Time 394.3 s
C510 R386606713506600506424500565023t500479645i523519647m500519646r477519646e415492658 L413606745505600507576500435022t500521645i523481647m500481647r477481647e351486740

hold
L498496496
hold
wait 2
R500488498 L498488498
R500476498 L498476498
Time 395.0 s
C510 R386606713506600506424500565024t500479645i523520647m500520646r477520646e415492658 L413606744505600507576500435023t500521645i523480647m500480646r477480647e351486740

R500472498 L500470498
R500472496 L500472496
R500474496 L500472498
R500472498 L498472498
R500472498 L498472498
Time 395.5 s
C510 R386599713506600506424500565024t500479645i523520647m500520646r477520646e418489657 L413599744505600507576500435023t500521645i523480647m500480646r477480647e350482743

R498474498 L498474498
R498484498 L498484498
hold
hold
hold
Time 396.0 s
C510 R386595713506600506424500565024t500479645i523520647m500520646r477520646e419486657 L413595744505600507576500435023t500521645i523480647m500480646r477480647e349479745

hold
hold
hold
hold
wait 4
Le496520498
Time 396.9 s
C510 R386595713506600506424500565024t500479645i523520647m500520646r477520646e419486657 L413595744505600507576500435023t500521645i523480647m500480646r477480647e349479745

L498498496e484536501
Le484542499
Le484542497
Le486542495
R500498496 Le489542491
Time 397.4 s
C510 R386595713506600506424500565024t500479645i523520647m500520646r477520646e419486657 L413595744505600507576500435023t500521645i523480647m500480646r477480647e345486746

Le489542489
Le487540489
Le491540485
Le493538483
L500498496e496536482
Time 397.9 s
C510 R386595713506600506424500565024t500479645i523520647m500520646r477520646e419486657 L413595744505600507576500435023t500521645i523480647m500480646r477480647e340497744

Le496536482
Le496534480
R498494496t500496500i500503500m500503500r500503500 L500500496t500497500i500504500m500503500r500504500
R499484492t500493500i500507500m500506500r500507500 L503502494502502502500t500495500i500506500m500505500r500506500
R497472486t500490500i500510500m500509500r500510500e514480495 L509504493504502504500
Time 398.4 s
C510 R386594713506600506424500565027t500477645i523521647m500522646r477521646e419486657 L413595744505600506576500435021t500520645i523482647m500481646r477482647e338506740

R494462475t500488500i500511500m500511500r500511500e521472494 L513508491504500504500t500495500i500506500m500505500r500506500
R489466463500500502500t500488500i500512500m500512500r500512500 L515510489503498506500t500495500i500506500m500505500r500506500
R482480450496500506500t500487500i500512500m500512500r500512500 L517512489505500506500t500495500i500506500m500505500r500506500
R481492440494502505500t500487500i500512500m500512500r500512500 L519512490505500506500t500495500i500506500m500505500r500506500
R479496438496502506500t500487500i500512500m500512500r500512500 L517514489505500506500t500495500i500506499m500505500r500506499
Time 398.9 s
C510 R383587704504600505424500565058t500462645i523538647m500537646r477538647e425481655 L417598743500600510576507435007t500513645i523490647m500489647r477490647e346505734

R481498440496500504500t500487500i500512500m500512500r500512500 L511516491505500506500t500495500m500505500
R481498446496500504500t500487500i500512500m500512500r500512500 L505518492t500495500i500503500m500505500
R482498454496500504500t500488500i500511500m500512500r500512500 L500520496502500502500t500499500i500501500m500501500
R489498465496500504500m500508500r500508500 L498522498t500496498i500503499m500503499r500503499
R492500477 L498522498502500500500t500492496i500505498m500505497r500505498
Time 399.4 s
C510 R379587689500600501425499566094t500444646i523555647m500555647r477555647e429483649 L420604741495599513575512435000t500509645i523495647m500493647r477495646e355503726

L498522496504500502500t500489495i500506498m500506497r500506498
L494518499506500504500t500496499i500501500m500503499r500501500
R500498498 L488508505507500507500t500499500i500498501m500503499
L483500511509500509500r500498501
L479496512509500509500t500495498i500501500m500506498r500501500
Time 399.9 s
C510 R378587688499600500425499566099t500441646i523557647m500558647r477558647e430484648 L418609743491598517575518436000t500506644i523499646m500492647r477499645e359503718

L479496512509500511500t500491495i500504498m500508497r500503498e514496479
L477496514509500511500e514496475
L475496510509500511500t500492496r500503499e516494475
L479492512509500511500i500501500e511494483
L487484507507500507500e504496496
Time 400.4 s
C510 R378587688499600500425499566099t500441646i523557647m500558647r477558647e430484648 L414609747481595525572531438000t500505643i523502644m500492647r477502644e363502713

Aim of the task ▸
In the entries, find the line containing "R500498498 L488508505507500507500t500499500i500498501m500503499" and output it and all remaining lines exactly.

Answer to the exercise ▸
R500498498 L488508505507500507500t500499500i500498501m500503499
L483500511509500509500r500498501
L479496512509500509500t500495498i500501500m500506498r500501500
Time 399.9 s
C510 R378587688499600500425499566099t500441646i523557647m500558647r477558647e430484648 L418609743491598517575518436000t500506644i523499646m500492647r477499645e359503718

L479496512509500511500t500491495i500504498m500508497r500503498e514496479
L477496514509500511500e514496475
L475496510509500511500t500492496r500503499e516494475
L479492512509500511500i500501500e511494483
L487484507507500507500e504496496
Time 400.4 s
C510 R378587688499600500425499566099t500441646i523557647m500558647r477558647e430484648 L414609747481595525572531438000t500505643i523502644m500492647r477502644e363502713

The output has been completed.